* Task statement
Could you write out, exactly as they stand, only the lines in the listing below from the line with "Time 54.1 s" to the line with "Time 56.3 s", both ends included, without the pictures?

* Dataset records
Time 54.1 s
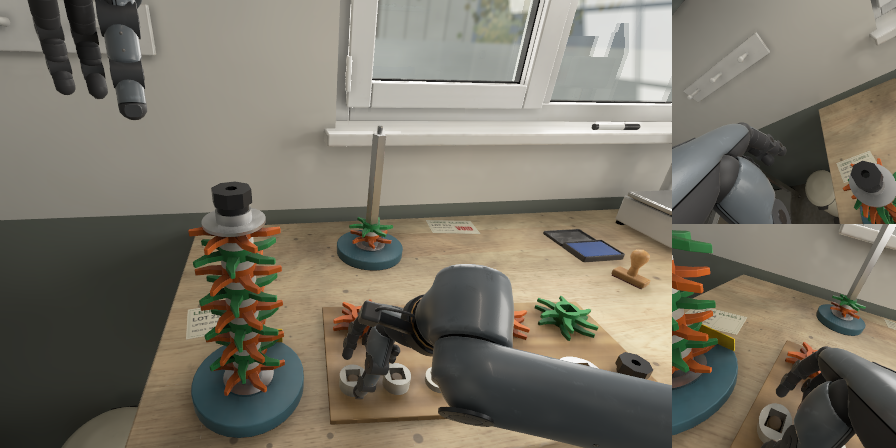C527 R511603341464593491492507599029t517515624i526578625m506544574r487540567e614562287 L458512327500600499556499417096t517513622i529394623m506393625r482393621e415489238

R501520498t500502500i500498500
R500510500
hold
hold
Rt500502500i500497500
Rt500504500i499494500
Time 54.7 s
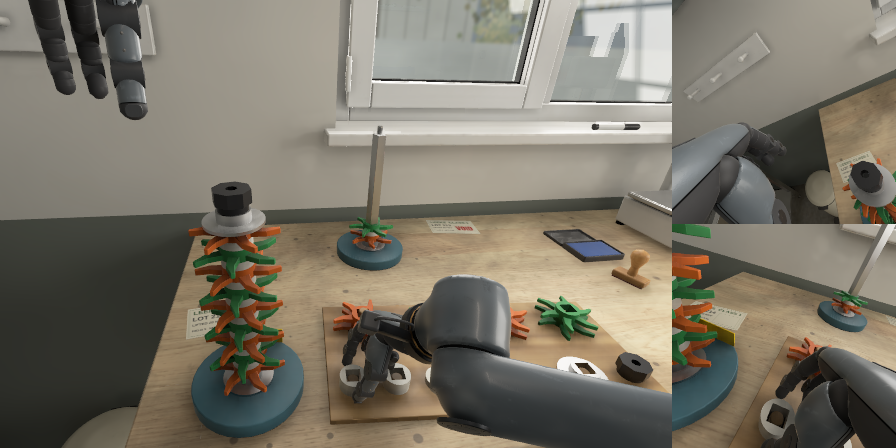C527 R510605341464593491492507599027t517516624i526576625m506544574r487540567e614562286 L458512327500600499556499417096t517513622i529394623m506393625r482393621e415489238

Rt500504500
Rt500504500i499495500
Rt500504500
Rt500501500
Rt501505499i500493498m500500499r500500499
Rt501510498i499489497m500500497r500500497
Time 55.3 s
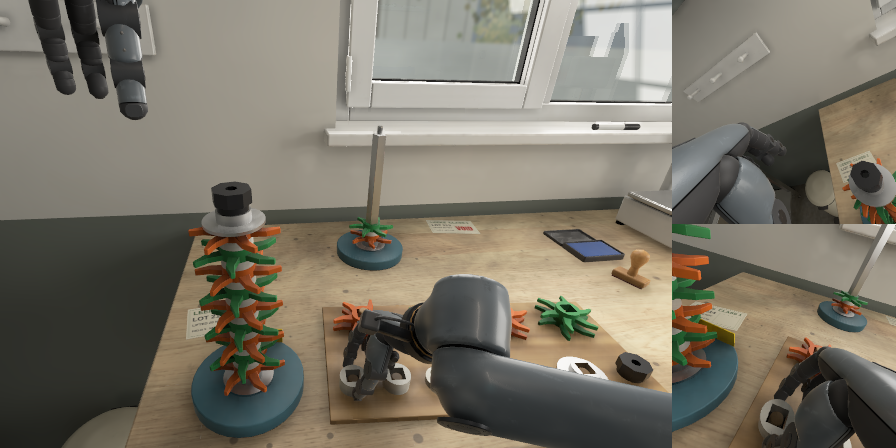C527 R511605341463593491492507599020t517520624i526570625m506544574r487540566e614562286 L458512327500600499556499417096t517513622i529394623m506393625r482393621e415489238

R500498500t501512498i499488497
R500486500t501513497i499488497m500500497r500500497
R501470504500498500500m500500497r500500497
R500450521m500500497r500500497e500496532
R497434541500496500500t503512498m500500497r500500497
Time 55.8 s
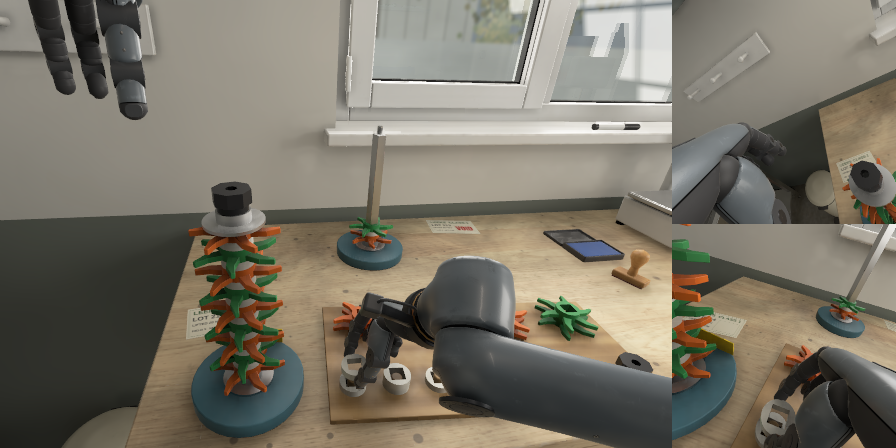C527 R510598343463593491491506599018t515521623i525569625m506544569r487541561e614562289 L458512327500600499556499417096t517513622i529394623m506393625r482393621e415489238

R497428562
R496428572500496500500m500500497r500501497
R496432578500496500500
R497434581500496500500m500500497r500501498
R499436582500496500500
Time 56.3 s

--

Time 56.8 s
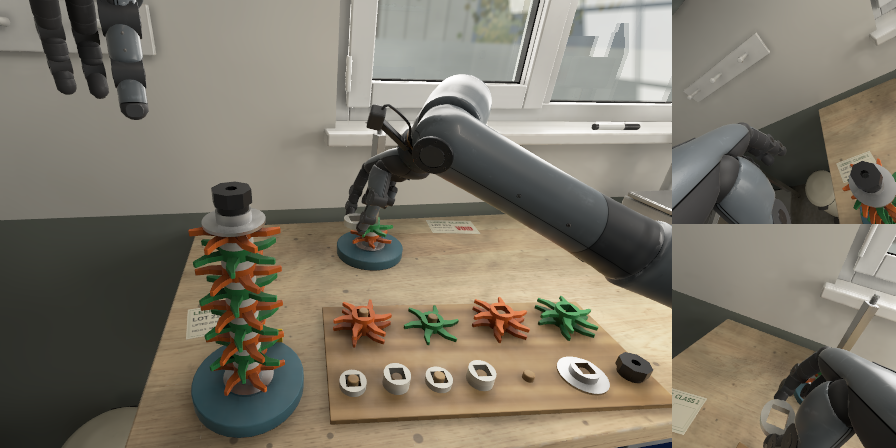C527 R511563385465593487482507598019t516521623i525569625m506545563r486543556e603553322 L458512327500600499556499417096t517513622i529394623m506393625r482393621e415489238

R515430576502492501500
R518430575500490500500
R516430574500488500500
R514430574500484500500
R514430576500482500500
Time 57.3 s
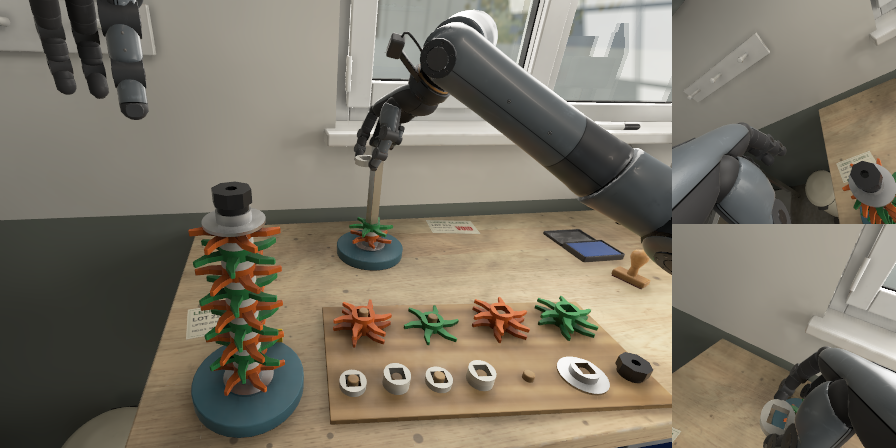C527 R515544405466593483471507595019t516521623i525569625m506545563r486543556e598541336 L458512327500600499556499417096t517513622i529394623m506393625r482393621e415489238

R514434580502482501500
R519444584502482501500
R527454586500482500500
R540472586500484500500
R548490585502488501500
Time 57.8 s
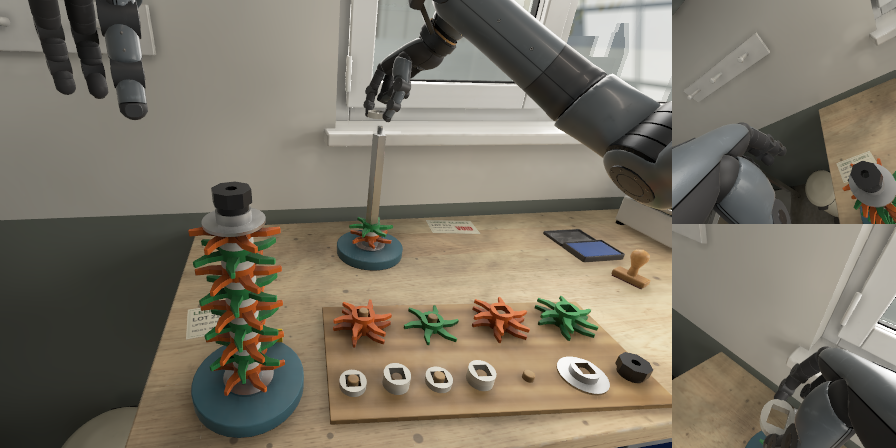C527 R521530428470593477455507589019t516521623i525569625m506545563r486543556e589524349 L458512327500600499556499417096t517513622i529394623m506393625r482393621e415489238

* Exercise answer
Time 54.1 s
C527 R511603341464593491492507599029t517515624i526578625m506544574r487540567e614562287 L458512327500600499556499417096t517513622i529394623m506393625r482393621e415489238

R501520498t500502500i500498500
R500510500
hold
hold
Rt500502500i500497500
Rt500504500i499494500
Time 54.7 s
C527 R510605341464593491492507599027t517516624i526576625m506544574r487540567e614562286 L458512327500600499556499417096t517513622i529394623m506393625r482393621e415489238

Rt500504500
Rt500504500i499495500
Rt500504500
Rt500501500
Rt501505499i500493498m500500499r500500499
Rt501510498i499489497m500500497r500500497
Time 55.3 s
C527 R511605341463593491492507599020t517520624i526570625m506544574r487540566e614562286 L458512327500600499556499417096t517513622i529394623m506393625r482393621e415489238

R500498500t501512498i499488497
R500486500t501513497i499488497m500500497r500500497
R501470504500498500500m500500497r500500497
R500450521m500500497r500500497e500496532
R497434541500496500500t503512498m500500497r500500497
Time 55.8 s
C527 R510598343463593491491506599018t515521623i525569625m506544569r487541561e614562289 L458512327500600499556499417096t517513622i529394623m506393625r482393621e415489238

R497428562
R496428572500496500500m500500497r500501497
R496432578500496500500
R497434581500496500500m500500497r500501498
R499436582500496500500
Time 56.3 s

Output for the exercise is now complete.